I'm making this post here in hopes I may save someone from beating
their head against the wall like I did...
I am writing a custom Name Service Switch (NSS) module to take
advantage of already existing account information in a pg database.
Under certain circumstances, processes will hang due to non-recursive
mutex locking during PG connection creation. It goes something like
this:
========================================
/etc/nsswitch.conf:
passwd: files mypgmod
group: files mypgmod
========================================
[process with euid not found in /etc/passwd, looking up another
username not found in /etc/passwd]
getpwnam_r(username, ...)
// nss doesn't find user in files module (/etc/passwd),
// so uses mypgmod
_nss_mypgmod_getpwnam_r(username, ...)
pthread_mutex_lock(...) //to protect PG connection, then...
PQconnectdb(...)
// any number of reasons to look up info in calling user's
// home directory, e.g., default password, ssl certs, etc.,
// resulting in call to getpwuid_r() to find user's homedir.

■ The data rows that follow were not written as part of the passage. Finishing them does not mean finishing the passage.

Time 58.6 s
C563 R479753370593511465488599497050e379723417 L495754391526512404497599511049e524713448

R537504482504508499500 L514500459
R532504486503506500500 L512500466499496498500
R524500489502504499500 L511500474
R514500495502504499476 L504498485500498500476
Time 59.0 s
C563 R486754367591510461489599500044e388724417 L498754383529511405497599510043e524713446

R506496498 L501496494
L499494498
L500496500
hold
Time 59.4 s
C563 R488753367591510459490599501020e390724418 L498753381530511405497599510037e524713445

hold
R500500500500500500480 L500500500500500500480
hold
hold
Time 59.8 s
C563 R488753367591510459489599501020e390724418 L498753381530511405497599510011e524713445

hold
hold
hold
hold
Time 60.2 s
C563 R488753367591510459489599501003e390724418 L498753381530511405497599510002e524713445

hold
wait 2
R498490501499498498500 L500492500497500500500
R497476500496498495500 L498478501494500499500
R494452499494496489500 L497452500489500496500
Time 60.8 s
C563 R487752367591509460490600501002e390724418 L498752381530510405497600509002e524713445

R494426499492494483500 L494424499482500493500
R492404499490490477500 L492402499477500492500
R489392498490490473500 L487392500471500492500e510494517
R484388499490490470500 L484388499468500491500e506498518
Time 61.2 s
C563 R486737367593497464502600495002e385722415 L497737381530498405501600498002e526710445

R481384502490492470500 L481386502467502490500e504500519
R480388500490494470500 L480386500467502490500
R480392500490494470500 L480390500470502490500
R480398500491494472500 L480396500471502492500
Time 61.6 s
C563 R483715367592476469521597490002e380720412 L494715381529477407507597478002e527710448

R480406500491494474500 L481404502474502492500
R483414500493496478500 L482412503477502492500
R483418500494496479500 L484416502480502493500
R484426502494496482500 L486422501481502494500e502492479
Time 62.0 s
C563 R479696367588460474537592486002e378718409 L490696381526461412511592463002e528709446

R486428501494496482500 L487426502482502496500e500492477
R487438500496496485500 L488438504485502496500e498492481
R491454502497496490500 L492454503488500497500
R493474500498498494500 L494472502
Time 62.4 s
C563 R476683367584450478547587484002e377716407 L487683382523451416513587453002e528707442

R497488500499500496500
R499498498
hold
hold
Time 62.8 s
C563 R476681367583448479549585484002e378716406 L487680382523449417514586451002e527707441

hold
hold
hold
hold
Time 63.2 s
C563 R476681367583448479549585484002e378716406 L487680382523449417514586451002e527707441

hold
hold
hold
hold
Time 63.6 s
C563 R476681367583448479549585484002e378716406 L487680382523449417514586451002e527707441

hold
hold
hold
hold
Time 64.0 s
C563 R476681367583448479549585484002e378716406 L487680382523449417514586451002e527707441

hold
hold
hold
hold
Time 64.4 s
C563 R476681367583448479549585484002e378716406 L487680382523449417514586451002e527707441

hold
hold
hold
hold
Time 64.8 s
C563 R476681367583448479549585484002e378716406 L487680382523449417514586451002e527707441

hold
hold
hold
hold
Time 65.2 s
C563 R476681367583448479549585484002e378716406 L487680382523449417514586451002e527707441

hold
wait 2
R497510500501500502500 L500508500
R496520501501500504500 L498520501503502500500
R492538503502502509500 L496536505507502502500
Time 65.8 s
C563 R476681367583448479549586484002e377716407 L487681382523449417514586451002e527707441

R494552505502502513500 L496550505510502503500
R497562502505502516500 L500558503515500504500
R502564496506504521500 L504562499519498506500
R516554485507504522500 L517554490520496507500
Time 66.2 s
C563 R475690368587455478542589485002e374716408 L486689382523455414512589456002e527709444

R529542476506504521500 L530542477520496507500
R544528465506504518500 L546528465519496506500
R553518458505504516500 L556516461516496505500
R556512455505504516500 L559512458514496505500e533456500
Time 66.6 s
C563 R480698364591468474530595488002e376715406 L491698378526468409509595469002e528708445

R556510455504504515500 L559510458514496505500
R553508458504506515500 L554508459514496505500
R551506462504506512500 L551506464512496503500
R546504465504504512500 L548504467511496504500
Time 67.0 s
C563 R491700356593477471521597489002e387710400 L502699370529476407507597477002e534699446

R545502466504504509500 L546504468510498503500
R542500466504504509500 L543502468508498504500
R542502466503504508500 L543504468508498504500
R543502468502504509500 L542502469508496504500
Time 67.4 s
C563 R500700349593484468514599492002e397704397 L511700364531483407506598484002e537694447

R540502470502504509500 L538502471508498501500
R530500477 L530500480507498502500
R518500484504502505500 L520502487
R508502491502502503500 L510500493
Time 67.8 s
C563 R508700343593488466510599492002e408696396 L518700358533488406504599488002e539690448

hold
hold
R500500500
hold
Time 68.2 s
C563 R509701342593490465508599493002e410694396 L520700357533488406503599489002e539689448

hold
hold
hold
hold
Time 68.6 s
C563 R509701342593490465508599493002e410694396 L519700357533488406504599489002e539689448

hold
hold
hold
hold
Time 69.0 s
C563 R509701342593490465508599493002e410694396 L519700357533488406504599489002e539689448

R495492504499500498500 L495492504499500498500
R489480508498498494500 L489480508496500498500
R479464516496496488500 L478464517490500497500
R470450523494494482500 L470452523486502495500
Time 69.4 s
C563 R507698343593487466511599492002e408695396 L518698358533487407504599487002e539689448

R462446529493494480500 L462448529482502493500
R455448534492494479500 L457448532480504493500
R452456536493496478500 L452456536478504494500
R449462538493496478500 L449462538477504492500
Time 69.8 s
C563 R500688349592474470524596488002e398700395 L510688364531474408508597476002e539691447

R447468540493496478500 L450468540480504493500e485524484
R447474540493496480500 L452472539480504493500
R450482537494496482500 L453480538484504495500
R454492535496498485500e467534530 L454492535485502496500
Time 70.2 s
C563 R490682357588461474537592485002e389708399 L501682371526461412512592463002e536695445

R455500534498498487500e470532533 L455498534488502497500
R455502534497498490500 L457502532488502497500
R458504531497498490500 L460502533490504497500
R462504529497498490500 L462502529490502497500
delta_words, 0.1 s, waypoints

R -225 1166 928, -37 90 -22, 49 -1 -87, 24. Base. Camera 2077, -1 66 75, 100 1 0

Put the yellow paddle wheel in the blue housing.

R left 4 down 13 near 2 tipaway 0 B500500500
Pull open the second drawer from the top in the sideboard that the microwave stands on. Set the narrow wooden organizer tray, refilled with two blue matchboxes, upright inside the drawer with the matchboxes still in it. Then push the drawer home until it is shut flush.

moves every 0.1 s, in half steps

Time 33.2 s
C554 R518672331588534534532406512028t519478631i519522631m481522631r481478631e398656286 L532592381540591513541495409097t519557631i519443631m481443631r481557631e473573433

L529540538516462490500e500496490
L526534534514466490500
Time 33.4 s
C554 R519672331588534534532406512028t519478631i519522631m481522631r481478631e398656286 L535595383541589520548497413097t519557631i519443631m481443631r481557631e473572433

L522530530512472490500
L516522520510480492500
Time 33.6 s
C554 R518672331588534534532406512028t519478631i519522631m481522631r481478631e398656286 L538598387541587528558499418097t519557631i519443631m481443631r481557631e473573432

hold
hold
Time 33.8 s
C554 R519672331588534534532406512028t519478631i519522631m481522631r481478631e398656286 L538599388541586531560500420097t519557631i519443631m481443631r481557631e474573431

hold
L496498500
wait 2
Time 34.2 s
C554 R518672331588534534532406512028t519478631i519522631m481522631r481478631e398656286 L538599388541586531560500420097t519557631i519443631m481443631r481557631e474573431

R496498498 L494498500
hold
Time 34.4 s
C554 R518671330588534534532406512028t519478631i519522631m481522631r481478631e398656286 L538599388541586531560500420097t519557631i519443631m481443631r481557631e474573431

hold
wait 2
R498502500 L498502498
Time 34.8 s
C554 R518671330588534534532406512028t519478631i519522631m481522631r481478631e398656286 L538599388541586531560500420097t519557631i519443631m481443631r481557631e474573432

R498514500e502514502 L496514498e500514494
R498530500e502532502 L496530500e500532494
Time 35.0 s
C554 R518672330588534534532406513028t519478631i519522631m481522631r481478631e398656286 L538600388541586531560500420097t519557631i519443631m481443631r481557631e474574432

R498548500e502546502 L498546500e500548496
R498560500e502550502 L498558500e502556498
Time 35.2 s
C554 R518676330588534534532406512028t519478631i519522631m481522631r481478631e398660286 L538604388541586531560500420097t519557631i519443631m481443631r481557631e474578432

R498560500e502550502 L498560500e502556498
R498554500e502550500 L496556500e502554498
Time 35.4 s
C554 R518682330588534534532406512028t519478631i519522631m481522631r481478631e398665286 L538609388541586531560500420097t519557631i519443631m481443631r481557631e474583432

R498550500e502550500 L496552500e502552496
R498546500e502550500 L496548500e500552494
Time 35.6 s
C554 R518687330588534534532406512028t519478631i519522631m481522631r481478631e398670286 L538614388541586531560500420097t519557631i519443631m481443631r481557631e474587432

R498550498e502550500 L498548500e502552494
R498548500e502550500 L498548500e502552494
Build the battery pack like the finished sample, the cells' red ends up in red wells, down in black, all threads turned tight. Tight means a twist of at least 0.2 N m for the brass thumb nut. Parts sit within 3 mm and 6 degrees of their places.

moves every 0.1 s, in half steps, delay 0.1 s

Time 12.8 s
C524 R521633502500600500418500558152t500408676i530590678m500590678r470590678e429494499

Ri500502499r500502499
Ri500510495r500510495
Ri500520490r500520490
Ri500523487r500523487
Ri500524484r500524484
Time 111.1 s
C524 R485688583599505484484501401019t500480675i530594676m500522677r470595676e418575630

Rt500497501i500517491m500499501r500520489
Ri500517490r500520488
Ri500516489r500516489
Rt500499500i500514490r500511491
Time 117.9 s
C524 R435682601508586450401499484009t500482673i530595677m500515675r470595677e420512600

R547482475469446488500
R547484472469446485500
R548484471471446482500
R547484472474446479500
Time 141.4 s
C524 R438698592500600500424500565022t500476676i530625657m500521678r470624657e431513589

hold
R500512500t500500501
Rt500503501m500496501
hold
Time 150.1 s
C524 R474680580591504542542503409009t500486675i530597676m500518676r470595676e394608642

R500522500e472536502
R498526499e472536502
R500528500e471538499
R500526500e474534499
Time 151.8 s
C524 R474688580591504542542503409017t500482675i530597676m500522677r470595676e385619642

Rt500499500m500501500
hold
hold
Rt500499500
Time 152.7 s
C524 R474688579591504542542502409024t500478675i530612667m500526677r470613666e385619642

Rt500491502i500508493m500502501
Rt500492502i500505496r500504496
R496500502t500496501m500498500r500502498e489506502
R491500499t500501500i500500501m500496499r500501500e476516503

getpwuid_r(geteuid(), ...)
// nss doesn't find user in files module (/etc/passwd),
// so uses mypgmod
_nss_mypgmod_getpwuid_r(uid, ...)
pthread_mutex_lock(...) //to protect PG connection
/* HANG */
* * *
The "fix," if you can call it that, is to run nscd, the NSS caching
daemon. Typically run as root (with account info in /etc/passwd) the
second lookup will not generate a second connection attempt.
Also, there exists in many linux distros a libnss-pgsql2 package which
suffers from the exact same problem (there are some scattered posts on
the 'net about it). Same "fix" ... run nscd.
Cheers,
Daniel Popowich